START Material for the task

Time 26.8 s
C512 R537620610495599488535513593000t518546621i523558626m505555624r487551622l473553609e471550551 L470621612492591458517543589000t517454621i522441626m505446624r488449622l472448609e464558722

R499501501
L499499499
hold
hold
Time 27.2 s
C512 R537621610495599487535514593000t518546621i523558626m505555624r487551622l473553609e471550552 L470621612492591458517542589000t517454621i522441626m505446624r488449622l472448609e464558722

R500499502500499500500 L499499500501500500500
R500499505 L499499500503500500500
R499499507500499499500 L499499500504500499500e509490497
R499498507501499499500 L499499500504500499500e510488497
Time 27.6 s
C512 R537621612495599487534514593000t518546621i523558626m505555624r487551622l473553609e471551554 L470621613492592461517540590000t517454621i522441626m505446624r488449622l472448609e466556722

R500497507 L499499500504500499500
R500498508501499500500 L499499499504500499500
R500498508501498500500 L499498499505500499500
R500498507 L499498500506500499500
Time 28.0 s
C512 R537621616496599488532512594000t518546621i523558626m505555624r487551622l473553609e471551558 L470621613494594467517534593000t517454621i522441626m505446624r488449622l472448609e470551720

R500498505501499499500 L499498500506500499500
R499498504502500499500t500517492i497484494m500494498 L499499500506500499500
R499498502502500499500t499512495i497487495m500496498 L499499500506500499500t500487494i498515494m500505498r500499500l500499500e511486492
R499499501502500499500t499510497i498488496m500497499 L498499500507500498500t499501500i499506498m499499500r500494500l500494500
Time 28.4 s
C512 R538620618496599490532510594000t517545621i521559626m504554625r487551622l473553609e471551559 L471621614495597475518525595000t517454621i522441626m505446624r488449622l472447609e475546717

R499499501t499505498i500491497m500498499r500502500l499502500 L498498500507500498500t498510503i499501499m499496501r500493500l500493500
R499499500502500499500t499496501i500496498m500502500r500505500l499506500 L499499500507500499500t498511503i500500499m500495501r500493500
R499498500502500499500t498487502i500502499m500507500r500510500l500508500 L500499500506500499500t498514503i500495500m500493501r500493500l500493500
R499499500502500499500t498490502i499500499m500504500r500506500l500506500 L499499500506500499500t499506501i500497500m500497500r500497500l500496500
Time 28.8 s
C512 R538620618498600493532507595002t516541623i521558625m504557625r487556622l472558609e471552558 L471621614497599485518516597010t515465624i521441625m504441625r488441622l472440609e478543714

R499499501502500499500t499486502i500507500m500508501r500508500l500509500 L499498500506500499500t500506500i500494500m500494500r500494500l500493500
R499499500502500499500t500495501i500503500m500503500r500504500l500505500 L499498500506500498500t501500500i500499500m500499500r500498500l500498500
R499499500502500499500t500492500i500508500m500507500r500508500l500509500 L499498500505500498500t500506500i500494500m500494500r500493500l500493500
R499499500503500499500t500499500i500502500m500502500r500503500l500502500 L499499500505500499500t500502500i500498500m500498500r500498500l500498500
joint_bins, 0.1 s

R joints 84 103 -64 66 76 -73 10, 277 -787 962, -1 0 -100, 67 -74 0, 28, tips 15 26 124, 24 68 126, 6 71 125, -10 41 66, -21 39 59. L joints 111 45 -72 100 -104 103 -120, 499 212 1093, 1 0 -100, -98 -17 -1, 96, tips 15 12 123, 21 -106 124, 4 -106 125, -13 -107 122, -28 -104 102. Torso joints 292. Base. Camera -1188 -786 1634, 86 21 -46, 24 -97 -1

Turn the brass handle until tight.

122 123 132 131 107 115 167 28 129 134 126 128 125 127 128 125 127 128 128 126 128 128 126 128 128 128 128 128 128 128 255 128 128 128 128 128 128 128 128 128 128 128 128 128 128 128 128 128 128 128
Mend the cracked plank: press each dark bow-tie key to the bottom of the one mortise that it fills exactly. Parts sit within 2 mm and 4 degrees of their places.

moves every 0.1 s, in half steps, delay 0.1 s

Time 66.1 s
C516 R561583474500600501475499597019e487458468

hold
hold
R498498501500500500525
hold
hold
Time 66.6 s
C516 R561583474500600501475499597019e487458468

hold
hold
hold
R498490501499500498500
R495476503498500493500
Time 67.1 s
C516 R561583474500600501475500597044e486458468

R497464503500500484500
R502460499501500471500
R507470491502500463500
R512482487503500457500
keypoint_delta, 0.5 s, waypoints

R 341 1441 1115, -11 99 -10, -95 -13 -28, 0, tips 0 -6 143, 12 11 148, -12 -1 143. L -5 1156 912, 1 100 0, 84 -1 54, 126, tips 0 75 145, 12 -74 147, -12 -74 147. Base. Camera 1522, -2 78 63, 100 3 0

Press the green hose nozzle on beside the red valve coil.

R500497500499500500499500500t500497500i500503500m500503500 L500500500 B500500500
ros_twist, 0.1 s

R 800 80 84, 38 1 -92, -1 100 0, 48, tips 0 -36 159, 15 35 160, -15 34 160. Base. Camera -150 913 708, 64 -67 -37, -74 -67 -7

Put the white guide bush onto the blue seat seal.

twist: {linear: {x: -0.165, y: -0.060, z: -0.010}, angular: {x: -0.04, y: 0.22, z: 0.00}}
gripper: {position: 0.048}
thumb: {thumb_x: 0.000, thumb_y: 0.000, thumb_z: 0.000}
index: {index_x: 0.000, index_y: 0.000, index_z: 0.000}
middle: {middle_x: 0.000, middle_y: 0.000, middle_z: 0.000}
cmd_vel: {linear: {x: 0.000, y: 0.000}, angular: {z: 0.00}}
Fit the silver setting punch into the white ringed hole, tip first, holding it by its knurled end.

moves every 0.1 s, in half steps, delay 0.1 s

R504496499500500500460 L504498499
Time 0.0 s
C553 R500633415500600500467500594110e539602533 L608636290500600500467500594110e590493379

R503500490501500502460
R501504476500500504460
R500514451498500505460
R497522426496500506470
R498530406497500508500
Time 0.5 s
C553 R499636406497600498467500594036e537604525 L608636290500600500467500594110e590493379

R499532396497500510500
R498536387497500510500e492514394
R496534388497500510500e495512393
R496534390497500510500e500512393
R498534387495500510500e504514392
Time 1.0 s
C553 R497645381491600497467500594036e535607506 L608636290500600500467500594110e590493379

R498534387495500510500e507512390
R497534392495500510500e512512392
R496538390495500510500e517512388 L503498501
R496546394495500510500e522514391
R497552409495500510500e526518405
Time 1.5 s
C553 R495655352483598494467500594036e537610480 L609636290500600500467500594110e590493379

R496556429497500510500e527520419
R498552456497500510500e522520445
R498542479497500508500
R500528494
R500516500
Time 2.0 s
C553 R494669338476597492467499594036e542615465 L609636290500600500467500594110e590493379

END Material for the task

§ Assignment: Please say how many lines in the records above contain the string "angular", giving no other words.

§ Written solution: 2